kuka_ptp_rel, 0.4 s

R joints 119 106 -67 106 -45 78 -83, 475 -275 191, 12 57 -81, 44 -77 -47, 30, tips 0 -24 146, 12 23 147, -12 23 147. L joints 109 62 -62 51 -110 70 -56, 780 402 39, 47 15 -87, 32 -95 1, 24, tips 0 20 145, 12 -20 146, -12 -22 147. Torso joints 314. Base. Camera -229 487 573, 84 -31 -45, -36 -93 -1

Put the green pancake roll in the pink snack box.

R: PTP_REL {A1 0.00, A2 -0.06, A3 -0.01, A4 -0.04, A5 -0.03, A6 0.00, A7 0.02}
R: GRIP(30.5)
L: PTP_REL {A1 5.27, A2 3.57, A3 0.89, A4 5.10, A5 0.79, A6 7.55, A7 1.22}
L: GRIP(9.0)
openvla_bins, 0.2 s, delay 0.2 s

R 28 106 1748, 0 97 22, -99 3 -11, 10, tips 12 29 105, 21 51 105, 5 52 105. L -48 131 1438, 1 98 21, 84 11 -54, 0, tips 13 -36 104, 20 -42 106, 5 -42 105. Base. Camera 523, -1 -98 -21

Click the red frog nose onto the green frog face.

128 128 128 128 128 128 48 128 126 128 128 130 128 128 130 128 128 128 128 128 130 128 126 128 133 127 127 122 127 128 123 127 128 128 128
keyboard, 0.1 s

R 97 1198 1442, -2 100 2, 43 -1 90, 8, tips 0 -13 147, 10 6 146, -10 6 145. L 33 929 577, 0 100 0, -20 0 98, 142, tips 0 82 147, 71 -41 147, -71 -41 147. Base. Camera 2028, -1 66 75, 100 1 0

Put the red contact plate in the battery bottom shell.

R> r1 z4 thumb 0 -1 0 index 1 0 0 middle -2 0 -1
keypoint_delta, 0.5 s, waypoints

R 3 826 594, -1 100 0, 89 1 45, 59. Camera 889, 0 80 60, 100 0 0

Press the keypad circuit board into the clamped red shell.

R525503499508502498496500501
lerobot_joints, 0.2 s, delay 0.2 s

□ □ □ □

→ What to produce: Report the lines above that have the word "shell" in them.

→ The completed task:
Put the red contact plate in the battery bottom shell.
Press the keypad circuit board into the clamped red shell.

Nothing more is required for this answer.